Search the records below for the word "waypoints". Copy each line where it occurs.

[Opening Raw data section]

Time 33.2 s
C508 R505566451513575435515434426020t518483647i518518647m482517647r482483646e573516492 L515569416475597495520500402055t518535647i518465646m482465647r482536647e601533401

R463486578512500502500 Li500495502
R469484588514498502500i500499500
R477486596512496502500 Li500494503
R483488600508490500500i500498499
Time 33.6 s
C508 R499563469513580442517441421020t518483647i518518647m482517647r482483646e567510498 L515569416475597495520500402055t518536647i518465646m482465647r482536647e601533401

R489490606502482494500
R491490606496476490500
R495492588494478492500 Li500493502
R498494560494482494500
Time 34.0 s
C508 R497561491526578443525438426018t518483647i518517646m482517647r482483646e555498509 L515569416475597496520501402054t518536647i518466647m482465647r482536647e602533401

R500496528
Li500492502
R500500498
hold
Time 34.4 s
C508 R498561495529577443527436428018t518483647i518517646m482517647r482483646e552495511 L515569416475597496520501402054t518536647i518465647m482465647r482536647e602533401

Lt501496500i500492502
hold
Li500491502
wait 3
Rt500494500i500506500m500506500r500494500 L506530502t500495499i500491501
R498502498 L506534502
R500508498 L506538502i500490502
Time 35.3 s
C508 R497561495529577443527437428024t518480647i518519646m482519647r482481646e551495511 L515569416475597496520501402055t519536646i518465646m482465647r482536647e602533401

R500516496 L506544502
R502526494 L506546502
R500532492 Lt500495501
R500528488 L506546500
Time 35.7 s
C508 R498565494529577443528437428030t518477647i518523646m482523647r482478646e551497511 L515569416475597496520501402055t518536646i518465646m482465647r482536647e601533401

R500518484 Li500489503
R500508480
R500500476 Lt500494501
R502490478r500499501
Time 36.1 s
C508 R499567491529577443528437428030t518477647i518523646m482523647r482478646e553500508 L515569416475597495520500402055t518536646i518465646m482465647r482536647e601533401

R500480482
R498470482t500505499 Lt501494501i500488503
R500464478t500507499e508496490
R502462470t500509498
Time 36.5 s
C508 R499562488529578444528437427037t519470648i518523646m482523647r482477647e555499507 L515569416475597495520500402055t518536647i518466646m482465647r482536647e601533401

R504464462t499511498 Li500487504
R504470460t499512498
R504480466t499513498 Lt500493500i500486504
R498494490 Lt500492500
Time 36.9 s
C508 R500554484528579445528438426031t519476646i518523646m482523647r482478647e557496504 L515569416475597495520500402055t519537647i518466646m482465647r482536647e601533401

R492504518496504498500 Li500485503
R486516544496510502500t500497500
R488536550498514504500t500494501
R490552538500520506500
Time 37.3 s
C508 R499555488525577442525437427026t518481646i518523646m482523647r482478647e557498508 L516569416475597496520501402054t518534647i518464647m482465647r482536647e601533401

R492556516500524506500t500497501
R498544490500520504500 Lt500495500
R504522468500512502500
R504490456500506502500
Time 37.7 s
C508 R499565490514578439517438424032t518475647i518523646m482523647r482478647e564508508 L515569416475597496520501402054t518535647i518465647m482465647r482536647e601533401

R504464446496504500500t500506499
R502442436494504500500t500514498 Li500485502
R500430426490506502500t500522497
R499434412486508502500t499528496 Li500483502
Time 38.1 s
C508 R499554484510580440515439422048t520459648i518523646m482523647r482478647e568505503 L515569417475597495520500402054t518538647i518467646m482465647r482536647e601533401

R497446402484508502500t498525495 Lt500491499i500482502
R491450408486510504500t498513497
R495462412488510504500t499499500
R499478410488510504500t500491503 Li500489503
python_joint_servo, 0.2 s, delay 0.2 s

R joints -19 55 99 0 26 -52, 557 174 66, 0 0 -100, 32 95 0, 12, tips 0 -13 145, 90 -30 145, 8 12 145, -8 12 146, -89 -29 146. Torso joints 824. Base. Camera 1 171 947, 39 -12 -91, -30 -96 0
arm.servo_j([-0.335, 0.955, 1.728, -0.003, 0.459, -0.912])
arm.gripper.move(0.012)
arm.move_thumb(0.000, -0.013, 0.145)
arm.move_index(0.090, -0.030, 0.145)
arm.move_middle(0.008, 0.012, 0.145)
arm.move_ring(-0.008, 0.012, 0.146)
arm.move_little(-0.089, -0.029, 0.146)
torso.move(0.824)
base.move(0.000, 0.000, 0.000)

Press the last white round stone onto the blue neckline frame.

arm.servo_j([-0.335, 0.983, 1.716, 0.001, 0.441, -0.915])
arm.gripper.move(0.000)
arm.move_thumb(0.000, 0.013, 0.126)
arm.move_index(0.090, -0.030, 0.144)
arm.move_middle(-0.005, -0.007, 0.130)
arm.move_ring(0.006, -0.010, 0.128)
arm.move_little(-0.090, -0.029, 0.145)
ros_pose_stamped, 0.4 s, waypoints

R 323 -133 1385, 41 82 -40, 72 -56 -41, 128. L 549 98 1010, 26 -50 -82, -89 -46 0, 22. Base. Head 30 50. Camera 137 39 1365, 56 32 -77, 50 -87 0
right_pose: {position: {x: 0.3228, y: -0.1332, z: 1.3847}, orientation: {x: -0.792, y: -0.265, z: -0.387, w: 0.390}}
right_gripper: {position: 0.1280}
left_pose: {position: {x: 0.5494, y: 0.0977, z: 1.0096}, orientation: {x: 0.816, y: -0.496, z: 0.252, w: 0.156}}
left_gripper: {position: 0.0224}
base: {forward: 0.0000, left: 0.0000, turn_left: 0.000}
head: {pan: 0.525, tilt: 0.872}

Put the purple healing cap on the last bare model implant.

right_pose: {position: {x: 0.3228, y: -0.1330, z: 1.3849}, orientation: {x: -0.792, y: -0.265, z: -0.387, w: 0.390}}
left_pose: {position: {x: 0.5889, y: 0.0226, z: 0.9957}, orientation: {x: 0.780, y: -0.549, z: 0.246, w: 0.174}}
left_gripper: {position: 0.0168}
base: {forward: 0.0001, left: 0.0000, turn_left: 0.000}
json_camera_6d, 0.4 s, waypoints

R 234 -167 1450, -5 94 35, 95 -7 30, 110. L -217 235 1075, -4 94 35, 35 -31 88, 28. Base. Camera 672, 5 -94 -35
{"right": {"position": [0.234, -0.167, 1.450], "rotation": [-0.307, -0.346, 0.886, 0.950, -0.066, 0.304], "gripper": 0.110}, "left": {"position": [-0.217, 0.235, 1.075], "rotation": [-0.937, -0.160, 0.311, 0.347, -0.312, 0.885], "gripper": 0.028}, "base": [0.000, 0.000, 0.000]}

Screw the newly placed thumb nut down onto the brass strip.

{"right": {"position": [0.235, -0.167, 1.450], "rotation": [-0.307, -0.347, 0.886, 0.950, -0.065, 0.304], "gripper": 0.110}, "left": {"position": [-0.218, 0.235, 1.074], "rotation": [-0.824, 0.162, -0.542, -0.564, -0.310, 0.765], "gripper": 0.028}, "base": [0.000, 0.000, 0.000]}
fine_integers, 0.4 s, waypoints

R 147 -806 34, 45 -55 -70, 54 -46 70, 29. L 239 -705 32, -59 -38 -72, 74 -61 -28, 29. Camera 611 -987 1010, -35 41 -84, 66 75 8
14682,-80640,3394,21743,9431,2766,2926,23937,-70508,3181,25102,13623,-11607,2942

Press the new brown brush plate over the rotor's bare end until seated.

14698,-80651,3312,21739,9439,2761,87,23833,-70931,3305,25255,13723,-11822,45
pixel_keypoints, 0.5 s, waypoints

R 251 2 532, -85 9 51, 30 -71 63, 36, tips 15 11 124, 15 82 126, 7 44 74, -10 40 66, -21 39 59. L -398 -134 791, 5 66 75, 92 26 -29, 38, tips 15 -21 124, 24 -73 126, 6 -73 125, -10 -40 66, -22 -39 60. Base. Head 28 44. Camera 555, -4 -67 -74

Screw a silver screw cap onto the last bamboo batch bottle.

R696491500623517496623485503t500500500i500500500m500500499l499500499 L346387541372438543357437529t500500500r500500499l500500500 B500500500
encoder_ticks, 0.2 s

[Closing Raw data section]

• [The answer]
ros_pose_stamped, 0.4 s, waypoints
json_camera_6d, 0.4 s, waypoints
fine_integers, 0.4 s, waypoints
pixel_keypoints, 0.5 s, waypoints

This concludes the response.